CD43 Expression Is an Adverse Prognostic Factor in Newly Diagnosed Multiple Myeloma

CD43 expression is an adverse prognostic factor in newly diagnosed multiple myeloma

Introduction

CD43 is an abundant, heavily-glycosylated, cell surface protein expressed on bone marrow hematopoietic stem cells and most white blood cells. Previous studies have found that CD43 also expressed in some types of lymphoma cells and associated with adverse outcomes. However, the prognosis value of CD43 expression in multiple myeloma (MM) remain unknown.

Patients and Methods

A total of 109 MM patients, newly diagnosed in Nanfang Hospital of Southern Medical University from January 2017 to December 2019, were included in the study. CD43 was detected by flow cytometre as follows: 2 ml of heparin anticoagulated bone marrow was collected from the patients at the time of diagnosis，1×10 ⁶ cells were detected, and a gate was set for identifying abnormal plasma cells characterized by CD138 expression and CD38. CD43 positive was defined as more than 20% of the plasma cells expressed CD43.

Results

A total of 109 patients with newly diagnosed MM were enrolled in the study, including 77 patients (70.6%) for CD43 positive and 32 patients (29.4%) for CD43 negative . The median age was 58 years, and the male-female ratio was 1.7:1. Patients in the CD43 positive group were more likely to have international staging system (ISS) stage III (67.5% VS 46.9%, P= 0.044), hemoglobin < 85g/L (64.9% VS 37.5%, P= 0.008), 13q deletion (31.4% VS 10.4%), and higher percentage of bone marrow monoclonal plasma cells detected by flow cytometry (5.5% VS 1.4%, P=0.003).
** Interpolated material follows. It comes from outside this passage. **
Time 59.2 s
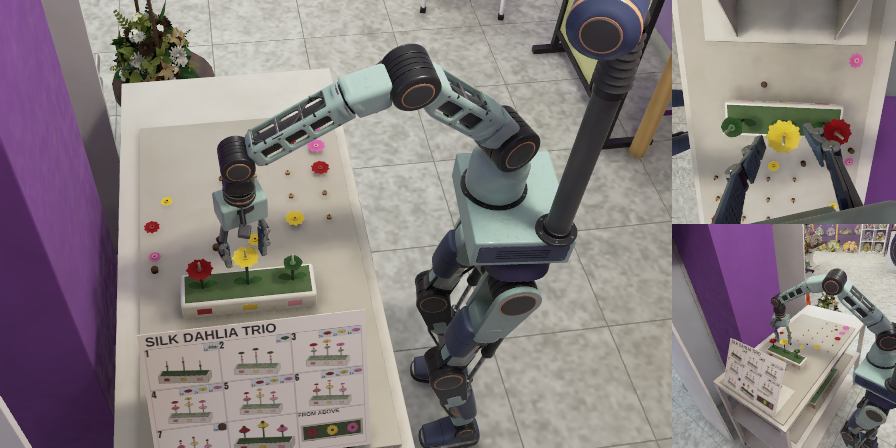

Most patients enrolled in the study received bortezomib-based treatment. The very good partial response (VGPR) or better rate after 4 induction cycles was significantly lower in the CD43 positive group than CD43 negative group (35.1% VS 56.3%, P=0.041), and the overall response rate (ORR) in the CD43 positive group was lower than that in CD43 negative group (75.3% VS 84.4%, P=0.299), but no significantly difference.

The median follow-up time was 22 months. Patients with CD43 positive had significantly lower PFS (median PFS 24 months VS not reached, P =0.012), and OS (median OS not reached, P = 0.023) than those with CD43 negative. Multivariate analysis indicated that CD43 positive expression was an independent poor risk factor for PFS (HR 2.517 95%CI 1.178-5.376, P = 0.017) and OS (HR 3.664 95%CI 1.100-12.075, P = 0.034).

Conclusion

Our study showed that CD43 expression was an adverse prognosis for multiple myeloma.